Egan did talk with Nevada officials before agreeing to work with the other state. He said the additional client would neither help or hurt the work on the Yucca court cases, set to go to federal court Oct. 3, but that the issue and outcome would be of interest to Nevada

Plane crashes have been a key issue for the potential site. Private Fuel Storage, a consortium of nuclear power companies trying to move their spent fuel off their properties. have been working on a storage facility for the Skull Valley Goshute Indian Reservation since 1997. The site, set to hold 40,000 tons of spent fuel, is meant to be an interim solution until the opening of a federal repository, proposed for the Yucca Mountain site about 90 miles northwest of Las Vegas. The Energy Departments plans to accept the first shipment in 2010, but still needs a to overcome several hurdles.

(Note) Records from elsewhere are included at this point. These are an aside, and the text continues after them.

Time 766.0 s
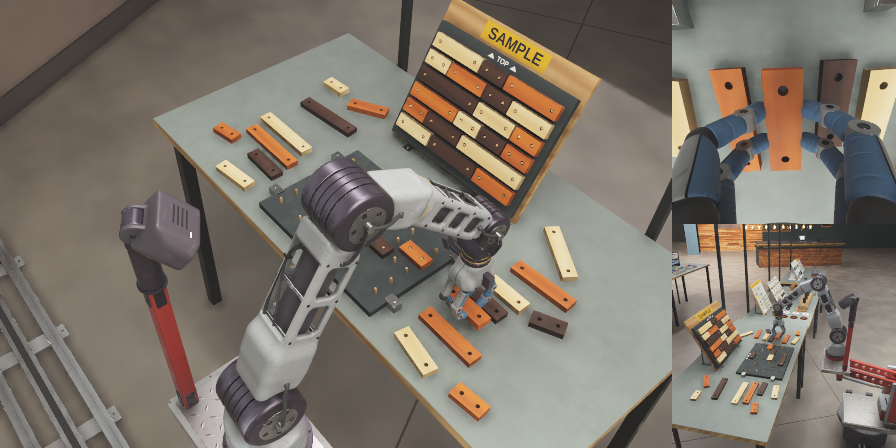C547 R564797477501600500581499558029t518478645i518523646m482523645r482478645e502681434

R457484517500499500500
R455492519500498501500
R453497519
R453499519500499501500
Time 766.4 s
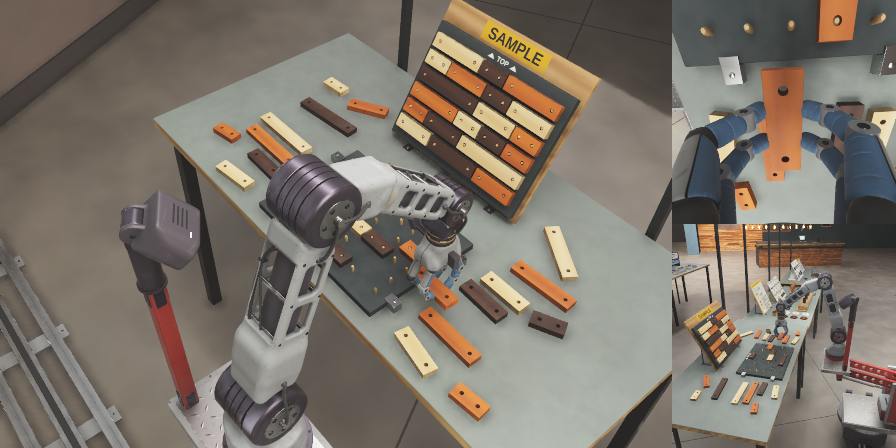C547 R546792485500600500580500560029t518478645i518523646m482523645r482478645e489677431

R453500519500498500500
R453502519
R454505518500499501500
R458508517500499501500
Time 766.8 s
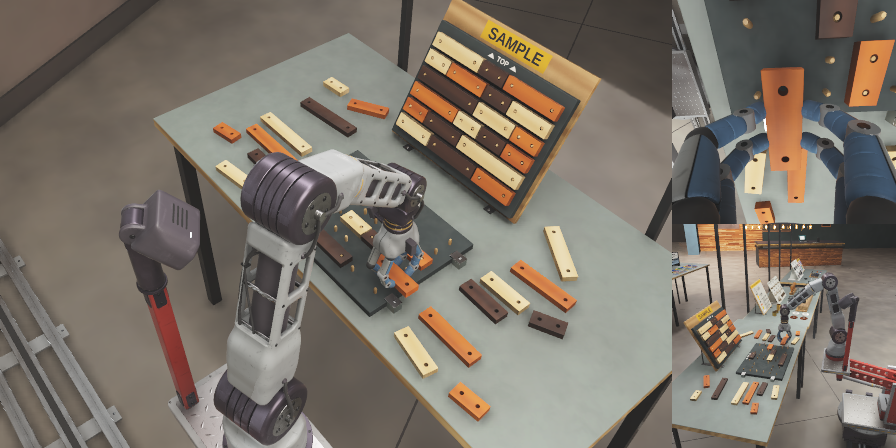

In March the Atomic Safety Licensing Board did not accepts the site's application saying the company needed to show that the Air Force would cut the numbers of jets flying over the reservation or alter flights patterns and that a plane crash into a storage unit "would not cause serious health and safety consequences."

But because it considered the plane crash scenario a risk, the board in May denied a revision with 336 proposed storage casks as opposed to the 4,000 casks that were originally proposed. NRC wanted a decision in by the end of the year, but the board chairman, Michael Farrar, said in August it would probably not come until sometime next year.

Egan said it is up to Utah's legal team to determine how long his firm will work with them on the case. Right now Egan's firm is helping compile expert testimony on the issue but Utah does not want to disclose with whom they are working.

Egan also noted that most of the proceedings will be safeguarded due to security concerns. He said the board wants most of the information protected even to the point that the firm bought a "big, heavy, safe" to store the documents related to the case.